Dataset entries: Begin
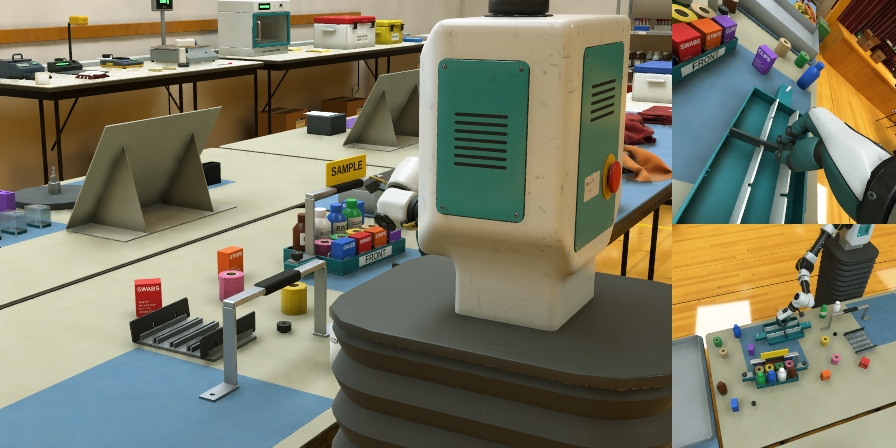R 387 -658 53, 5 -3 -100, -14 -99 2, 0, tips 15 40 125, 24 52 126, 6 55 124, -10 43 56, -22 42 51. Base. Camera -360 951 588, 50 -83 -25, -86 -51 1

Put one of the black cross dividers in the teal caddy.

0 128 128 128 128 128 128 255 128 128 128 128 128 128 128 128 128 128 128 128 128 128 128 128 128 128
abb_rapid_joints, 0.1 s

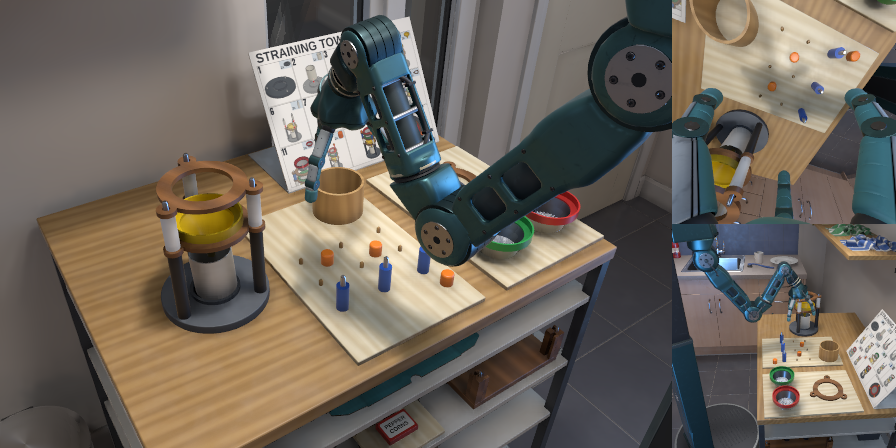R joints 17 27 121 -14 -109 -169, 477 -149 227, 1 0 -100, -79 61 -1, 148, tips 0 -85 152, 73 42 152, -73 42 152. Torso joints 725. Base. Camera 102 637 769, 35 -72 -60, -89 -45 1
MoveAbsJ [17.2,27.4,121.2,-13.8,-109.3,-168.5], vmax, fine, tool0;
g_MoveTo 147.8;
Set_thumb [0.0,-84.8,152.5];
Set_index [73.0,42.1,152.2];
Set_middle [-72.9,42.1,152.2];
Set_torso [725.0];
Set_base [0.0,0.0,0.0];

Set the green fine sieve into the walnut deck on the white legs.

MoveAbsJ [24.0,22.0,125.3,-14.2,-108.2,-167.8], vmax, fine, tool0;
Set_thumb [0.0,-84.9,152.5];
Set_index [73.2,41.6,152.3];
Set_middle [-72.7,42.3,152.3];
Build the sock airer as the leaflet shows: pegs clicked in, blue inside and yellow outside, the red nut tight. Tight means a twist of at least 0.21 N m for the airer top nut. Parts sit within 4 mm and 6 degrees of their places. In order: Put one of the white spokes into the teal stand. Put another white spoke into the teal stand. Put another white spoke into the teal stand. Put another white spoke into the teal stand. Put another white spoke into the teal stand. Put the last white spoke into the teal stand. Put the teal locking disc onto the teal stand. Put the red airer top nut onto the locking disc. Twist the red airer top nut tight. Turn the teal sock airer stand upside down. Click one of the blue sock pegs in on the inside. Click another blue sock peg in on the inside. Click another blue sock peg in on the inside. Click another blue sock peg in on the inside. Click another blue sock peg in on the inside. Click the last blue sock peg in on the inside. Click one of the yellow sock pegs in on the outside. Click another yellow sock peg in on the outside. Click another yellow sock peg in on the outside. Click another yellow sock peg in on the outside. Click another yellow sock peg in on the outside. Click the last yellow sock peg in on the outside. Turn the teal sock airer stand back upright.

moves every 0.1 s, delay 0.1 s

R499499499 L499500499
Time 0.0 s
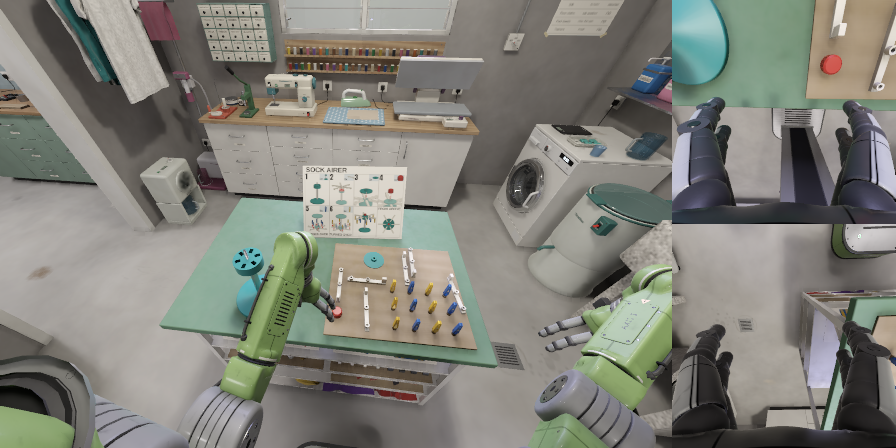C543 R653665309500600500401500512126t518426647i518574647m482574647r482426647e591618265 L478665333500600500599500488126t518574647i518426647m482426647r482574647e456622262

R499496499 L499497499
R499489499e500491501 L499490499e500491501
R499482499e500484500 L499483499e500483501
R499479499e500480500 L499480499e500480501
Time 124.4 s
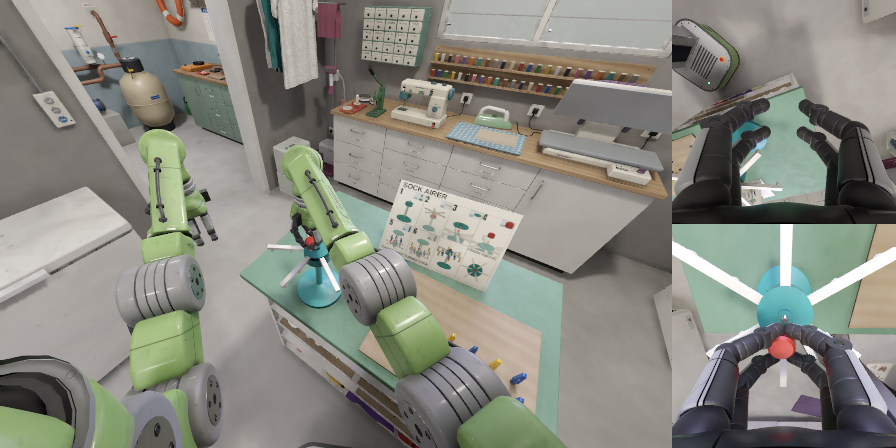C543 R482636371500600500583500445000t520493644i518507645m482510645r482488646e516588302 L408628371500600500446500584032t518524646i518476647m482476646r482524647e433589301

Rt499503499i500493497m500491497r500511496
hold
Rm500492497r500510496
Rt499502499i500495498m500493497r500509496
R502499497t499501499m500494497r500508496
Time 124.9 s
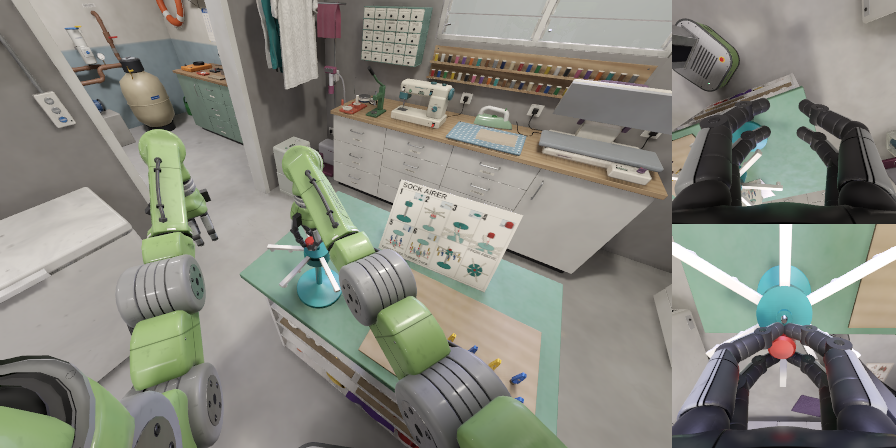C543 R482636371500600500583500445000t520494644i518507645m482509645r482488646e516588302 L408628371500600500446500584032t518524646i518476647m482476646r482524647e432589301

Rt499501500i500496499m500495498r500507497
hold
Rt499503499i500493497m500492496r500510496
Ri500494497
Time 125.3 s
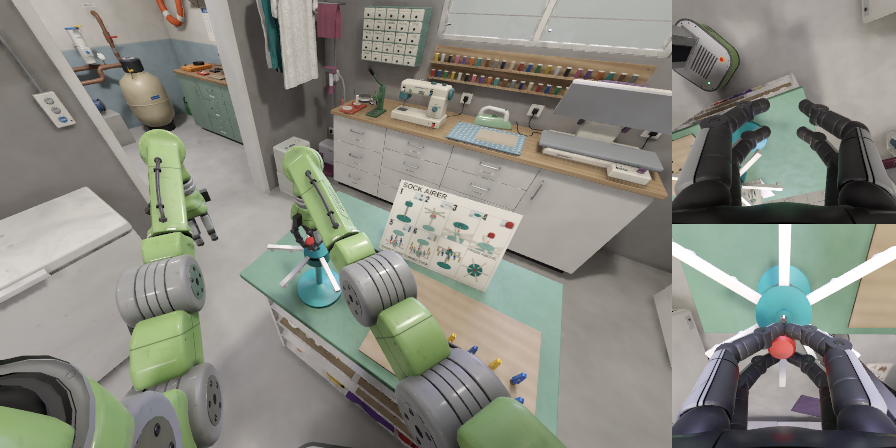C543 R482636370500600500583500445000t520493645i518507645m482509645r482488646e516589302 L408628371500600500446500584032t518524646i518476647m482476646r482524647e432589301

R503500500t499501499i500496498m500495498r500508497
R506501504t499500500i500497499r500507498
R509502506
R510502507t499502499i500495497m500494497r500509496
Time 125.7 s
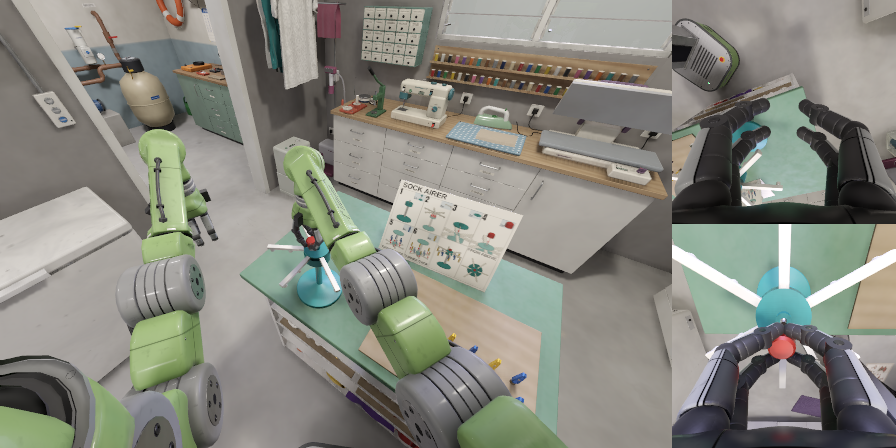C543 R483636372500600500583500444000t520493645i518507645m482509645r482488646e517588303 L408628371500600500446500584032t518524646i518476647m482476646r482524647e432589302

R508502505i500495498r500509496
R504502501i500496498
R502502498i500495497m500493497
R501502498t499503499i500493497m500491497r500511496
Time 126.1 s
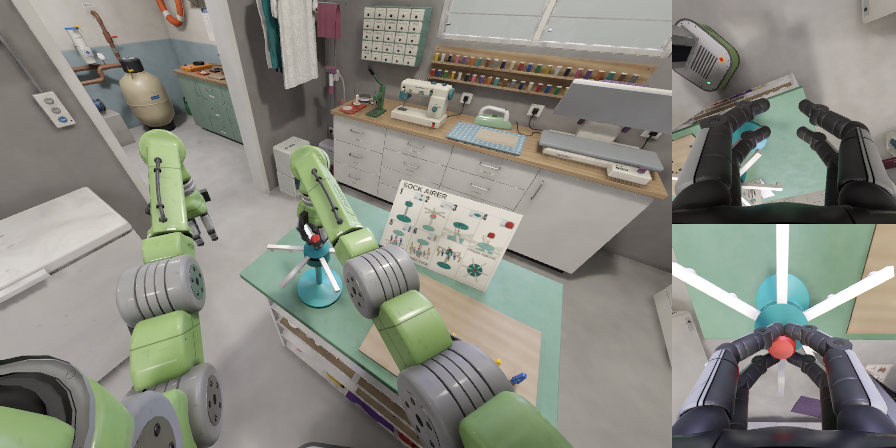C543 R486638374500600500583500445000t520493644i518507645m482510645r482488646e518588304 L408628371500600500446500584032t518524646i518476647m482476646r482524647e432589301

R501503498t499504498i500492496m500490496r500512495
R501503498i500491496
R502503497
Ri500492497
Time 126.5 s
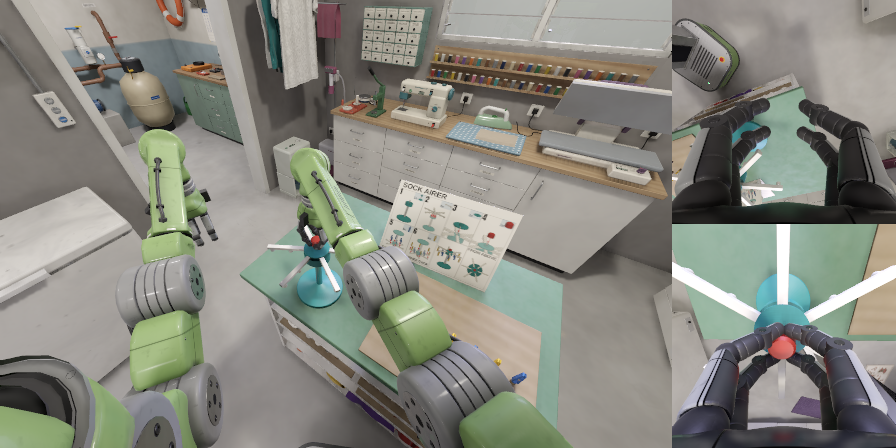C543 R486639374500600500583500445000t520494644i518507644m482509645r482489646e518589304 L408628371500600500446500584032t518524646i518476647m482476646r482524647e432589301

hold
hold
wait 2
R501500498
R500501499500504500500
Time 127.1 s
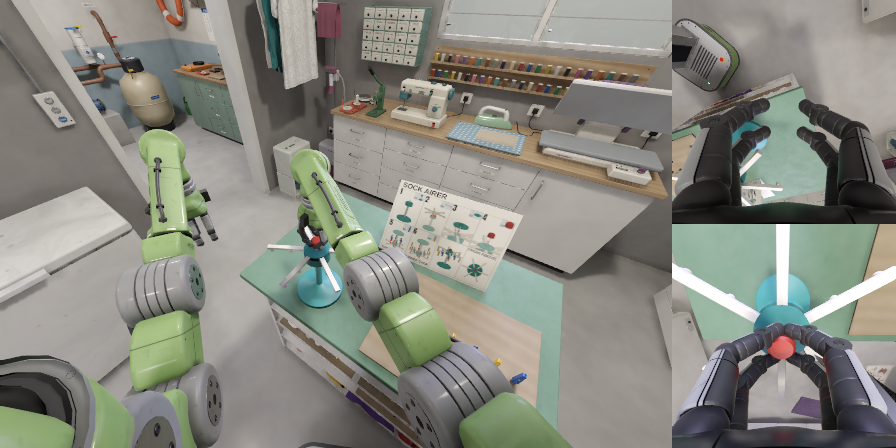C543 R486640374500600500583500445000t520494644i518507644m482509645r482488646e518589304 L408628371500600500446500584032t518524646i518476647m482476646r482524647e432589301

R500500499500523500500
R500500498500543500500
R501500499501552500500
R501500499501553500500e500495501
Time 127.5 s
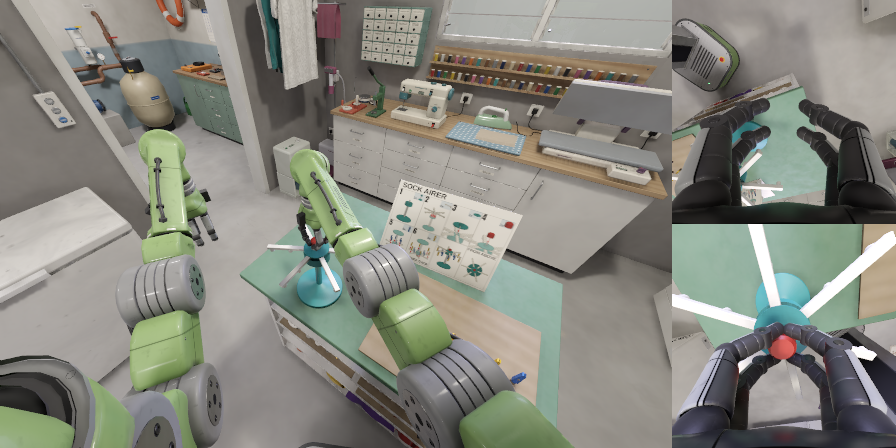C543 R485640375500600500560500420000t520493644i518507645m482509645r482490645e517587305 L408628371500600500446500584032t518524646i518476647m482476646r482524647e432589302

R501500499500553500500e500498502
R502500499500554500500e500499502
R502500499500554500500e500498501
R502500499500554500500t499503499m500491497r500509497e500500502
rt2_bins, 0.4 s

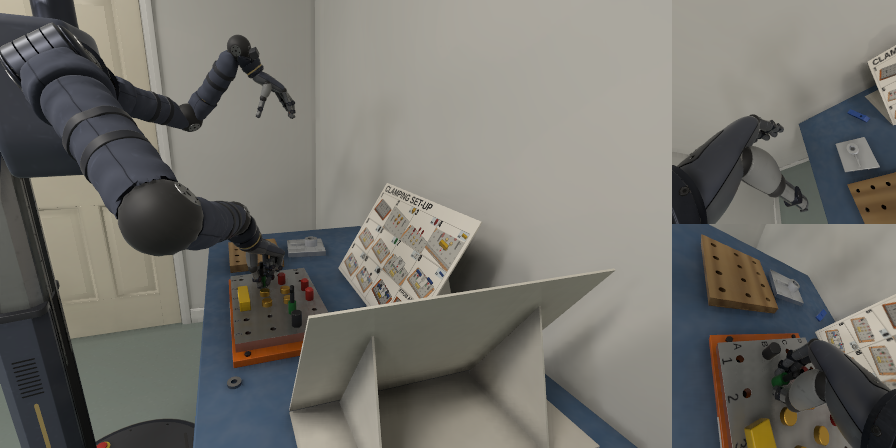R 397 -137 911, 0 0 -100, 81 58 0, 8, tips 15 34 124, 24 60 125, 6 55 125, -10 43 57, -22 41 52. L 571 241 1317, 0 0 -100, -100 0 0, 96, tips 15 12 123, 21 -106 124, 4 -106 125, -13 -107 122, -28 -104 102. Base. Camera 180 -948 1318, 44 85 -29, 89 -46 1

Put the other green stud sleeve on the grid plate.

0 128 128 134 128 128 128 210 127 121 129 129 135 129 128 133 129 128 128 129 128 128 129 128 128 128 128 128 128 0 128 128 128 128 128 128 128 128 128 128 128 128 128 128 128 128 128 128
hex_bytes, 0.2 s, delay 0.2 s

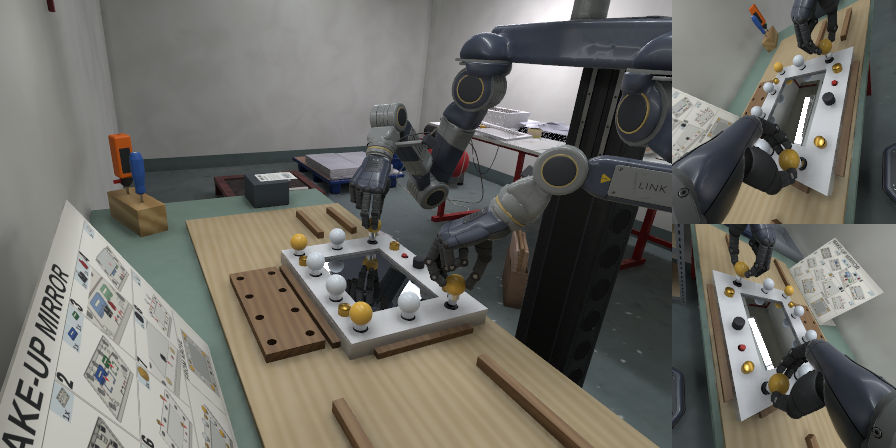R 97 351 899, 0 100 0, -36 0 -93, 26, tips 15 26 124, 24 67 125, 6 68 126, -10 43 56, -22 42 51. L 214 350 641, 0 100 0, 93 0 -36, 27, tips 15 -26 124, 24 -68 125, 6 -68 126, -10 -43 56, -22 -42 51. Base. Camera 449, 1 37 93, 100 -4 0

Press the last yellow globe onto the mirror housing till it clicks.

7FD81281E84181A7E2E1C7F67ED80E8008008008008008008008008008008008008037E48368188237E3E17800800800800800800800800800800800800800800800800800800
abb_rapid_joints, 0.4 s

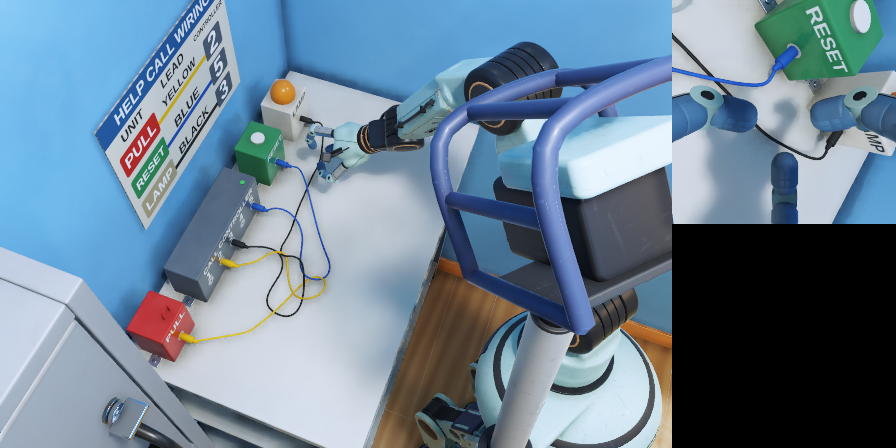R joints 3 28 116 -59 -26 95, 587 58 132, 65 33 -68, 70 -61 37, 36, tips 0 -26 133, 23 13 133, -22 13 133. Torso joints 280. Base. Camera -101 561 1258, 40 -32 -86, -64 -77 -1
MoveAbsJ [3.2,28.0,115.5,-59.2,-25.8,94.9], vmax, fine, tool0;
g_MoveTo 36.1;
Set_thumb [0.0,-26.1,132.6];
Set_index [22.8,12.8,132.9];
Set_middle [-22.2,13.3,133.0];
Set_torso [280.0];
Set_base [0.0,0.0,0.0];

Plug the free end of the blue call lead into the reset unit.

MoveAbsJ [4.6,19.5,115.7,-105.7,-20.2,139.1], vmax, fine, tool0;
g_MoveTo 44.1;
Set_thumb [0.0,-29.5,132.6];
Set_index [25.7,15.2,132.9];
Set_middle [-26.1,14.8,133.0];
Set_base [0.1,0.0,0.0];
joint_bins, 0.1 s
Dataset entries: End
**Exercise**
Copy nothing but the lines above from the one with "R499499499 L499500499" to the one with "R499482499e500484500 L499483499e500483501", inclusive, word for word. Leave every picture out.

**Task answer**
R499499499 L499500499
Time 0.0 s
C543 R653665309500600500401500512126t518426647i518574647m482574647r482426647e591618265 L478665333500600500599500488126t518574647i518426647m482426647r482574647e456622262

R499496499 L499497499
R499489499e500491501 L499490499e500491501
R499482499e500484500 L499483499e500483501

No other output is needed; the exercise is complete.